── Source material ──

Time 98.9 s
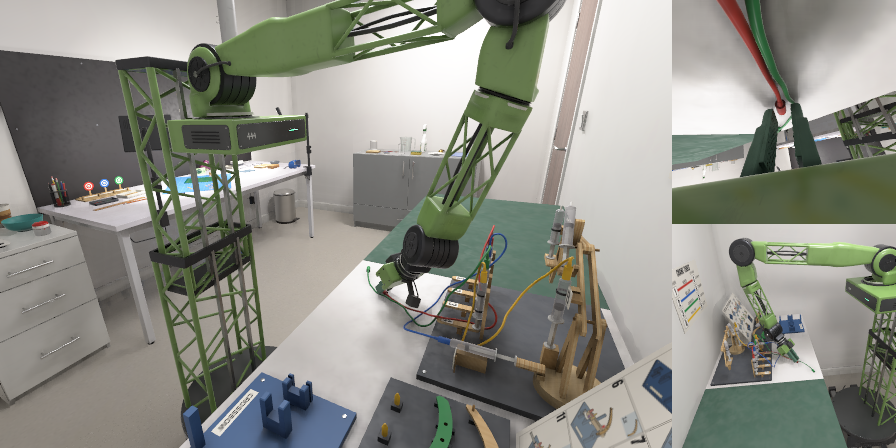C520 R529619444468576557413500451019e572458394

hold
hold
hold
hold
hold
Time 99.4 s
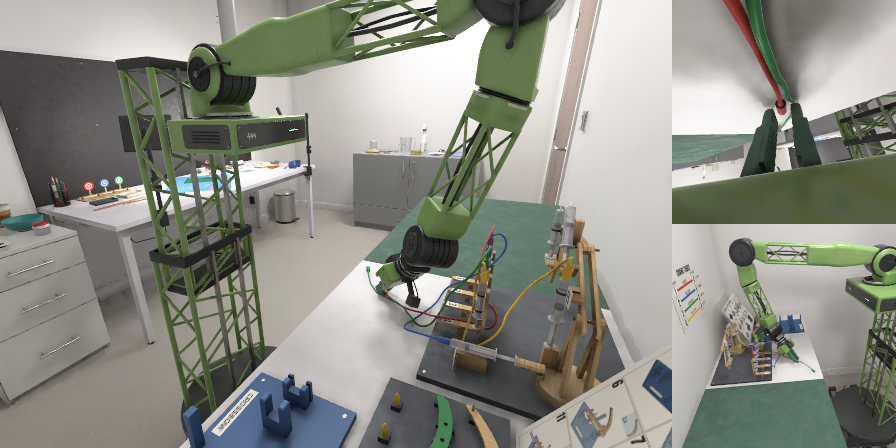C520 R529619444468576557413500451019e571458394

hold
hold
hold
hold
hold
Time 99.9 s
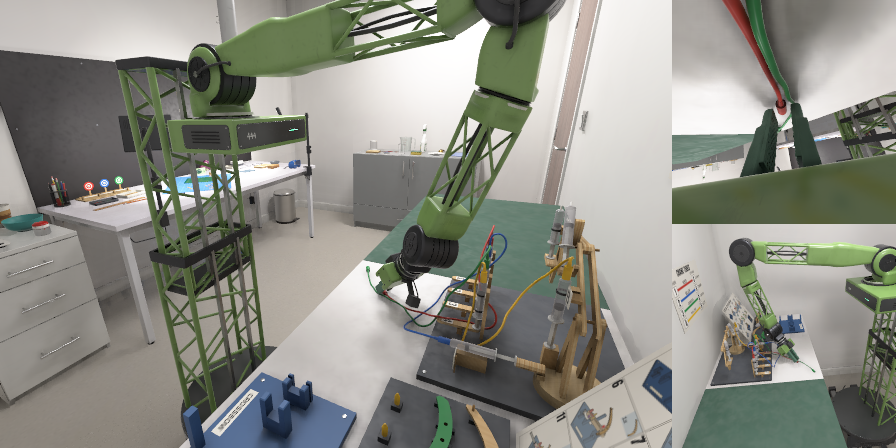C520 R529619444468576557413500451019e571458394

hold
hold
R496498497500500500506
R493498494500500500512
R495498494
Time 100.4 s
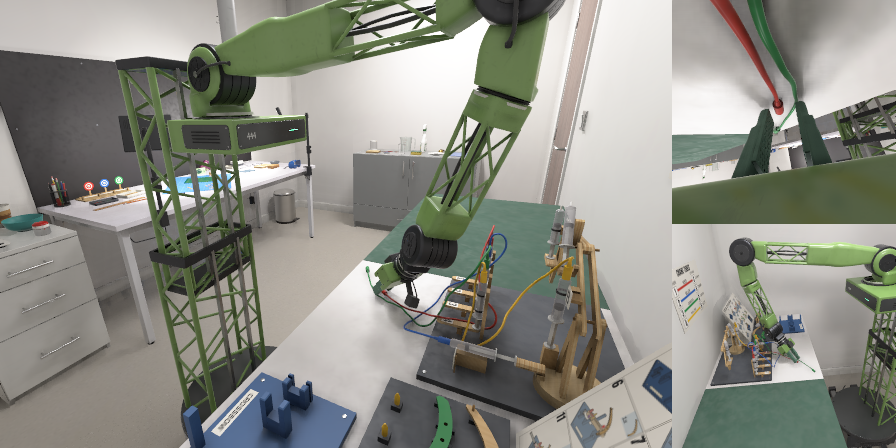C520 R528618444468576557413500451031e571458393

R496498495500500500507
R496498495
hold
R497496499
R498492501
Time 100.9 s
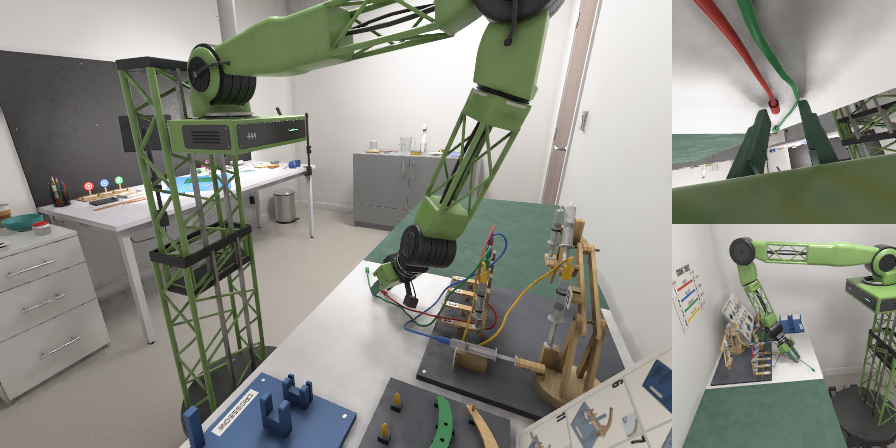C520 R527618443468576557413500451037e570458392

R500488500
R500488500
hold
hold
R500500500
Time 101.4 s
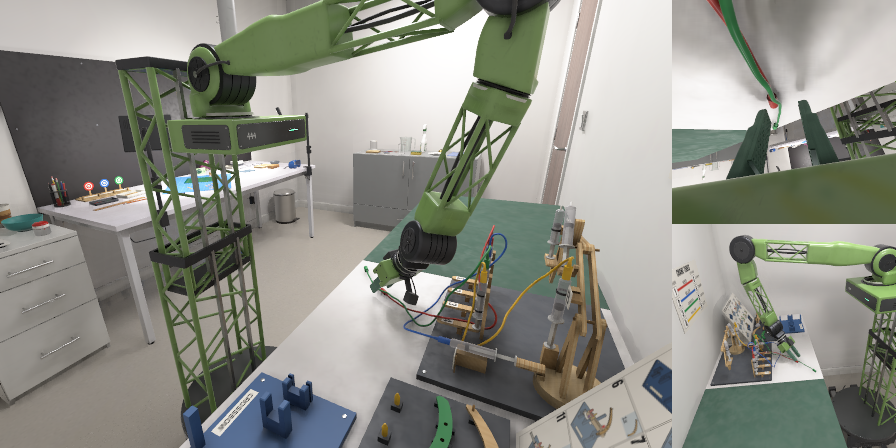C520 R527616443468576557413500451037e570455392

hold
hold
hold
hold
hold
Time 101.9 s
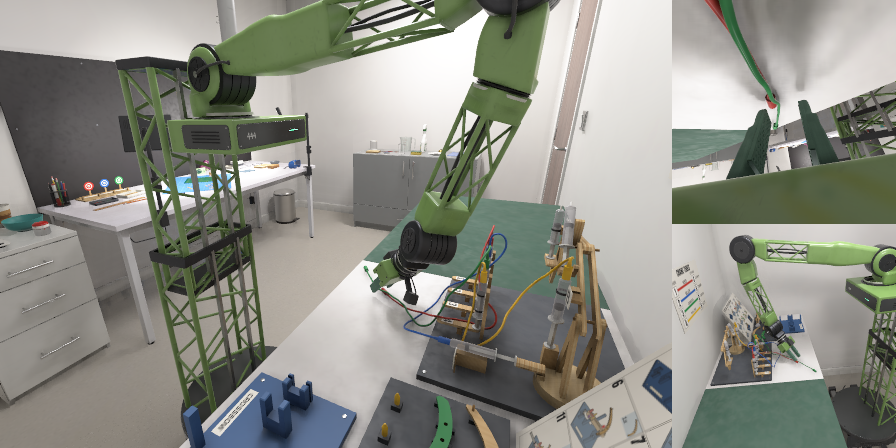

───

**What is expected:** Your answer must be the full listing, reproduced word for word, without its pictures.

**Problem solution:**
Time 98.9 s
C520 R529619444468576557413500451019e572458394

hold
hold
hold
hold
hold
Time 99.4 s
C520 R529619444468576557413500451019e571458394

hold
hold
hold
hold
hold
Time 99.9 s
C520 R529619444468576557413500451019e571458394

hold
hold
R496498497500500500506
R493498494500500500512
R495498494
Time 100.4 s
C520 R528618444468576557413500451031e571458393

R496498495500500500507
R496498495
hold
R497496499
R498492501
Time 100.9 s
C520 R527618443468576557413500451037e570458392

R500488500
R500488500
hold
hold
R500500500
Time 101.4 s
C520 R527616443468576557413500451037e570455392

hold
hold
hold
hold
hold
Time 101.9 s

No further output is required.